京都名园众多。文学家杉本秀太郎先生在其著作《火烛小心》中回忆道,生活在京都的诗人天野忠曾说过:“庭院的好坏,你只要从其茅房的小窗户往外一瞧,就十分清楚了。因为这是庭院最为疏忽的”。
たしかにどの庭も、人目を浴びる方向には体裁をつけている。だが裏手からは素(す)の顔が見える。油断しているから本性が表れる。薄っぺらな造りか、本物の庭か。詩人は庭へのまなざしを、人間観察に重ね合わせていたのだろう。
确实,无论哪个庭院都将众人注目之处打理得漂漂亮亮的。可从其背面则往往能看出真实面目。因为这是它疏忽了的一面,所以本性暴露无遗。到底是真正的庭院,还是浅薄的堆砌——诗人投向庭院的这一瞥,恐怕也同样用在人品观察上的吧。
英国のブラウン首相も、思わぬ「厠の小窓」から本性が割れたようだ。選挙の遊説中、支持者の女性と移民問題で立ち話をした。笑顔で応じたが、車に乗ってドアを閉めるや「頑迷な女だ」「あんなのと話させるな」。毒づいたのを、外し忘れたピンマイクに拾われた。
据说英国的布朗首相也在无意之中被人从“茅房小窗”处看透了本性。在大选的巡回演说途中,他与一位女性支持者就移民问题站在路旁聊了几句。聊的时候他还是笑语从容的,可钻进汽车关上车门后立刻就冒出了几句恶毒的话语:“冥顽不化的傻女人”、“以后别让我跟这种人对话”。问题是这几句话被忘了摘除的袖珍话筒传了出去。
もともと口下手で愛想はよくない。それゆえに誠実なイメージもあったが、国民は「正体見たり。よお分かりました」といったところだろう。「ブラウンの終わり」と報じた新聞もあるそうだ。
这位仁兄本就拙嘴笨腮的不讨人喜欢。原先还似乎给人以鲁直的印象,这下国民们恐怕是“看到了真面目,看透了其本质”了吧。据说有的报纸已经刊出了《布朗之末日》的报道了。
この国で騎士道精神は尊い。だが女性は、笑顔で別れた直後に、背後から一太刀浴びた思いだったろう。「選挙中に政治家が犯した英国史上最悪の失言」と言う識者がいるのも頷(うなず)ける。
那个国家是崇尚骑士精神的。那位女士肯定觉得在笑脸相别之后,受到了背后一击了吧。因而对于认为“这是英国历史上参选政治家所犯下的最为严重的失言”的有识之士,鄙人也十分认同。

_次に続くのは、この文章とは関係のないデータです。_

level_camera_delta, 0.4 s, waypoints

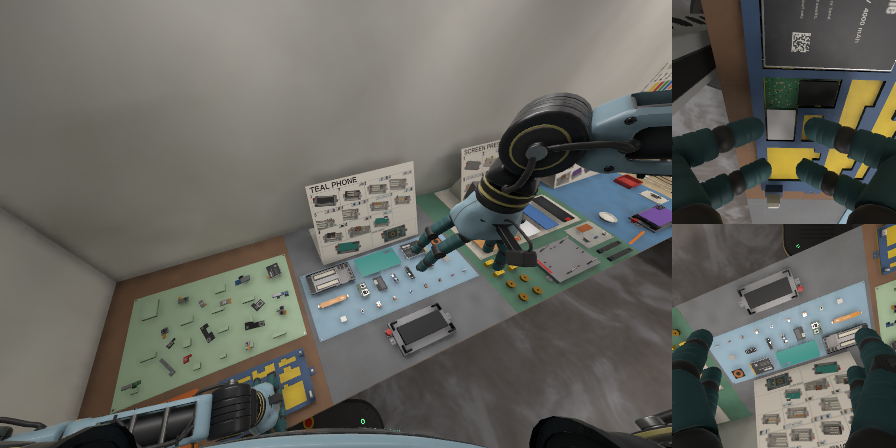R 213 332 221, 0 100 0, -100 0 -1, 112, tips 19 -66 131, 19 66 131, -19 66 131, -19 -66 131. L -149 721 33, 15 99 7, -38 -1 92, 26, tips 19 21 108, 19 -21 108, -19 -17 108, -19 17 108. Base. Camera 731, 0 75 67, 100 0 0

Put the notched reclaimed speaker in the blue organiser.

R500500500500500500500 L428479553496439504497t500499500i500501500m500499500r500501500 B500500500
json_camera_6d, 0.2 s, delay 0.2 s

自ら率いる労働党、それに保守党に加え、選挙では自由民主党に異例の勢いがある。労働党は目下、一番の風下にあえいでいる。伝統的な二大政党制が崩れるなら、失言は「歴史的」の冠を戴(いただ)くことになろう。そのとき首相が恨むべきは、ピンマイクではなく己である。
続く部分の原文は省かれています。